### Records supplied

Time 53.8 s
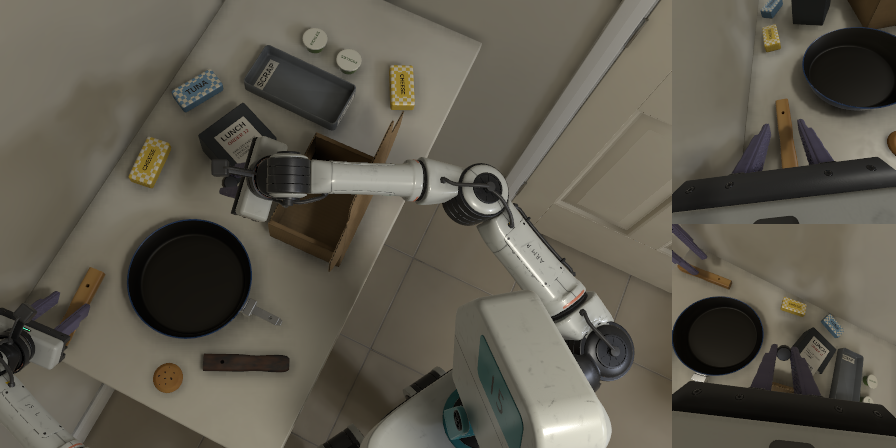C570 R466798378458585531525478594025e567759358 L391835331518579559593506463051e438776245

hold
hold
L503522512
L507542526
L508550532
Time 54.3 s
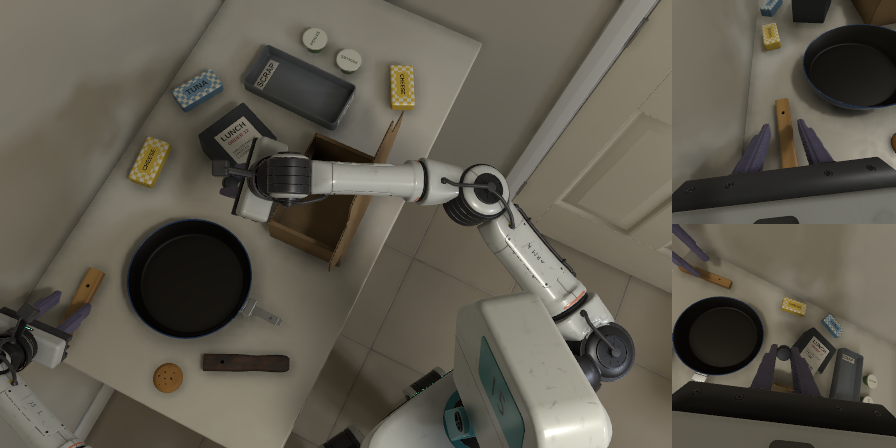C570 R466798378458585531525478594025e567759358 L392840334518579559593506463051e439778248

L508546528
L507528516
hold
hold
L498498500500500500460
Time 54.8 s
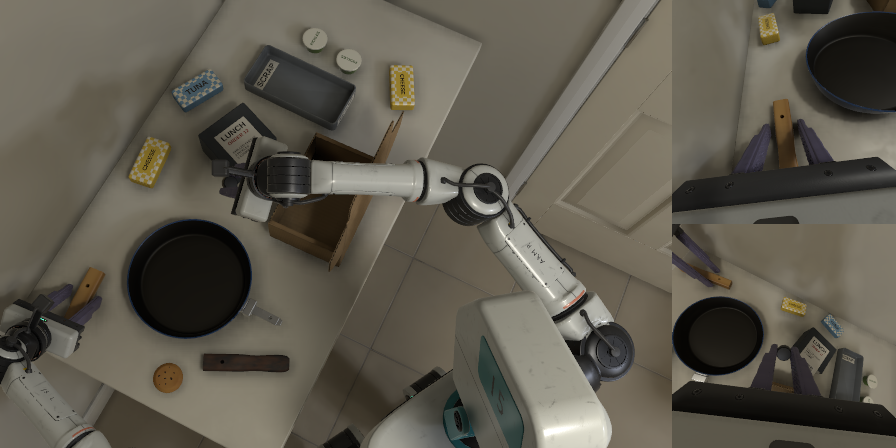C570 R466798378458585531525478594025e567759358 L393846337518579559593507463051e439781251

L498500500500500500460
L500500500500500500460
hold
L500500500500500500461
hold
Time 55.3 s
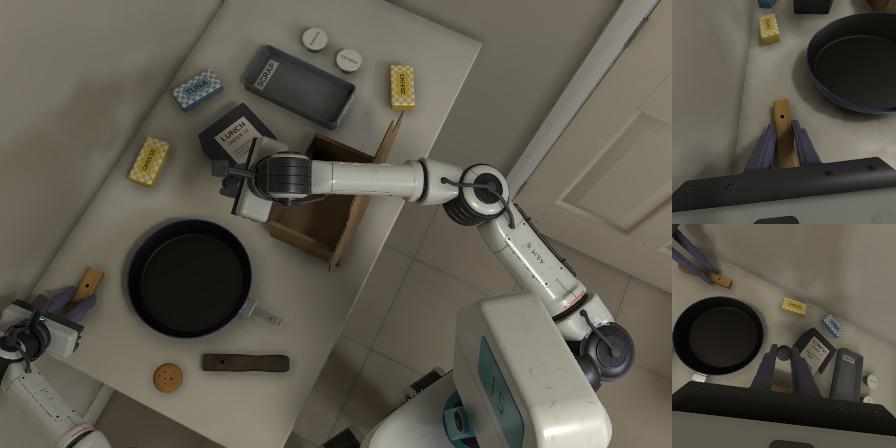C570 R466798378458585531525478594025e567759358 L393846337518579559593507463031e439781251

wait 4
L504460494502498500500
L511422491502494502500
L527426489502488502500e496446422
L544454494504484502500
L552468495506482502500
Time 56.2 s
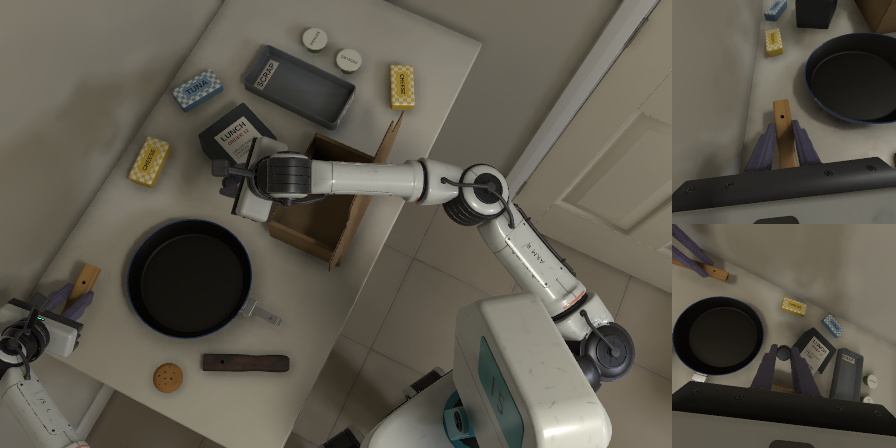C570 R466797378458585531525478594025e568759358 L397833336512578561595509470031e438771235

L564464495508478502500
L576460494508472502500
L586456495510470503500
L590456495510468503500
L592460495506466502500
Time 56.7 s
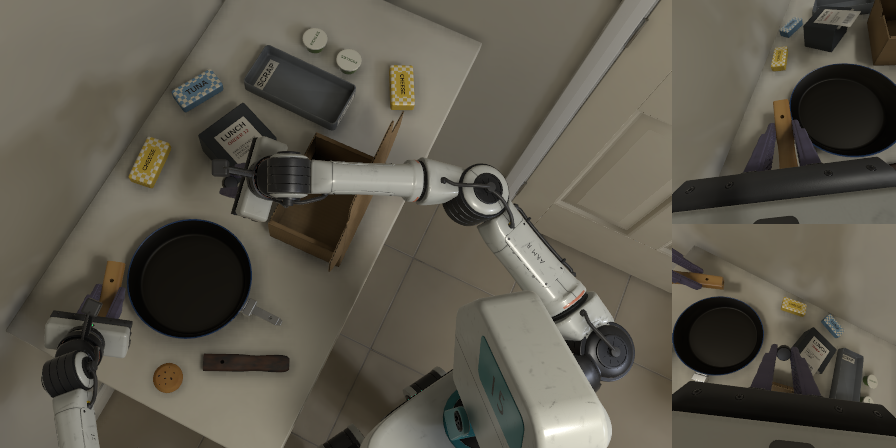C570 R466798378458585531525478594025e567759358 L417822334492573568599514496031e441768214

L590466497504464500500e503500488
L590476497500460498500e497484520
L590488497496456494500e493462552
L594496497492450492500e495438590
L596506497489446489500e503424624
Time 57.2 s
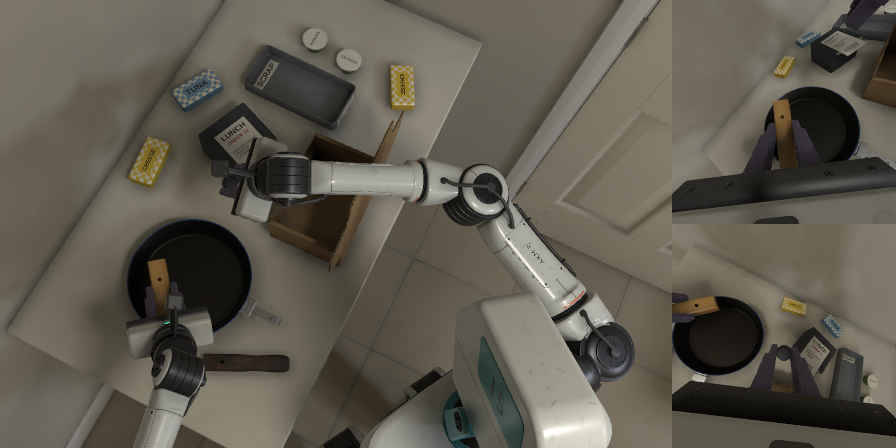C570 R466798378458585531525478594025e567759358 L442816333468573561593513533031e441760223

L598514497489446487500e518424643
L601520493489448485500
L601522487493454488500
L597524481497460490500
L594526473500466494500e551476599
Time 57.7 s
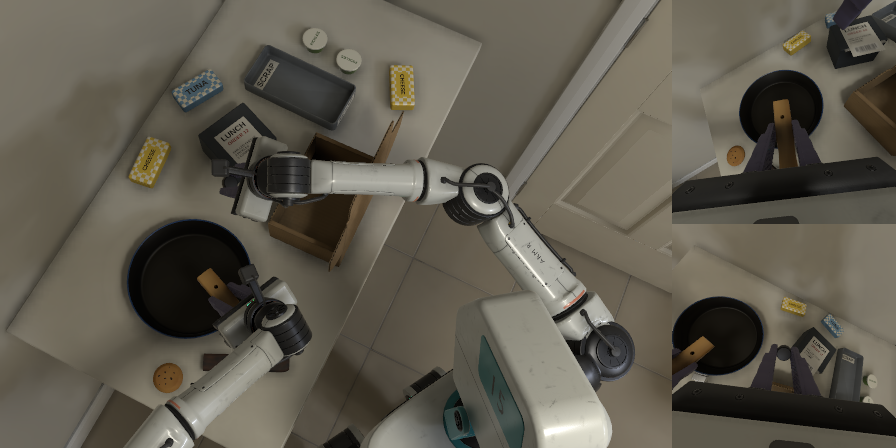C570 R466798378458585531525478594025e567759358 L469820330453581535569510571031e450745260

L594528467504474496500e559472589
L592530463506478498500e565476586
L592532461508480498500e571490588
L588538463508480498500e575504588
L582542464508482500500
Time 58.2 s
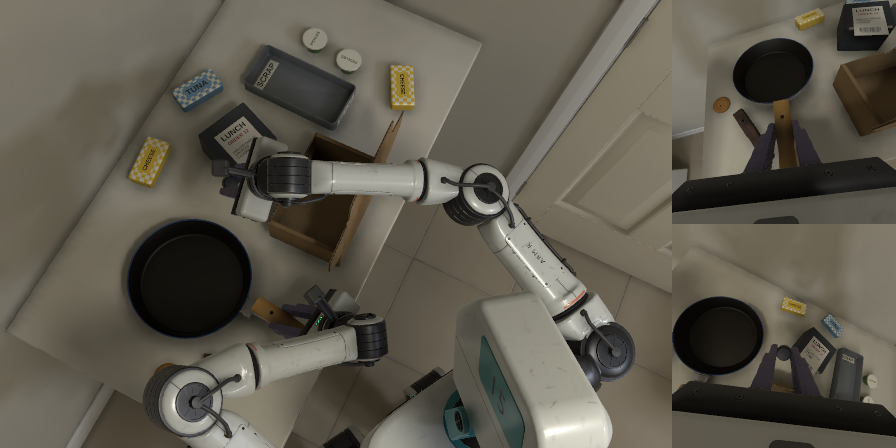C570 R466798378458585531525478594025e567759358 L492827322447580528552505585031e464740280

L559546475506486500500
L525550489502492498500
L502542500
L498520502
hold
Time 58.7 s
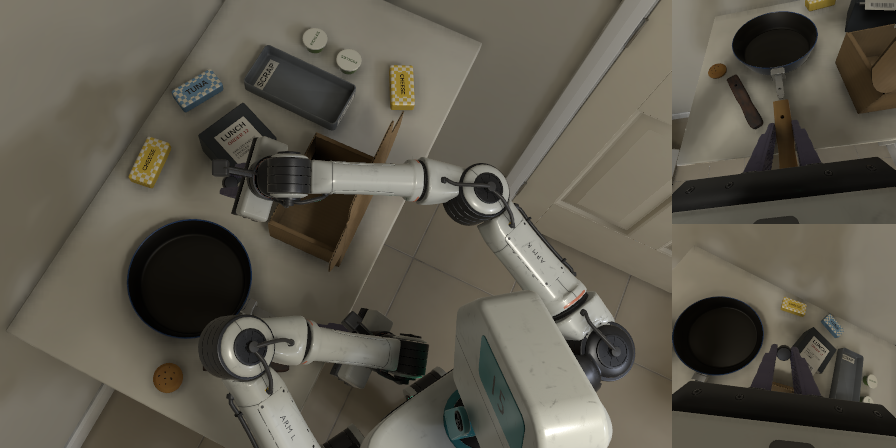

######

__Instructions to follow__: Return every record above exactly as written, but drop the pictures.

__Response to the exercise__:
Time 53.8 s
C570 R466798378458585531525478594025e567759358 L391835331518579559593506463051e438776245

hold
hold
L503522512
L507542526
L508550532
Time 54.3 s
C570 R466798378458585531525478594025e567759358 L392840334518579559593506463051e439778248

L508546528
L507528516
hold
hold
L498498500500500500460
Time 54.8 s
C570 R466798378458585531525478594025e567759358 L393846337518579559593507463051e439781251

L498500500500500500460
L500500500500500500460
hold
L500500500500500500461
hold
Time 55.3 s
C570 R466798378458585531525478594025e567759358 L393846337518579559593507463031e439781251

wait 4
L504460494502498500500
L511422491502494502500
L527426489502488502500e496446422
L544454494504484502500
L552468495506482502500
Time 56.2 s
C570 R466797378458585531525478594025e568759358 L397833336512578561595509470031e438771235

L564464495508478502500
L576460494508472502500
L586456495510470503500
L590456495510468503500
L592460495506466502500
Time 56.7 s
C570 R466798378458585531525478594025e567759358 L417822334492573568599514496031e441768214

L590466497504464500500e503500488
L590476497500460498500e497484520
L590488497496456494500e493462552
L594496497492450492500e495438590
L596506497489446489500e503424624
Time 57.2 s
C570 R466798378458585531525478594025e567759358 L442816333468573561593513533031e441760223

L598514497489446487500e518424643
L601520493489448485500
L601522487493454488500
L597524481497460490500
L594526473500466494500e551476599
Time 57.7 s
C570 R466798378458585531525478594025e567759358 L469820330453581535569510571031e450745260

L594528467504474496500e559472589
L592530463506478498500e565476586
L592532461508480498500e571490588
L588538463508480498500e575504588
L582542464508482500500
Time 58.2 s
C570 R466798378458585531525478594025e567759358 L492827322447580528552505585031e464740280

L559546475506486500500
L525550489502492498500
L502542500
L498520502
hold
Time 58.7 s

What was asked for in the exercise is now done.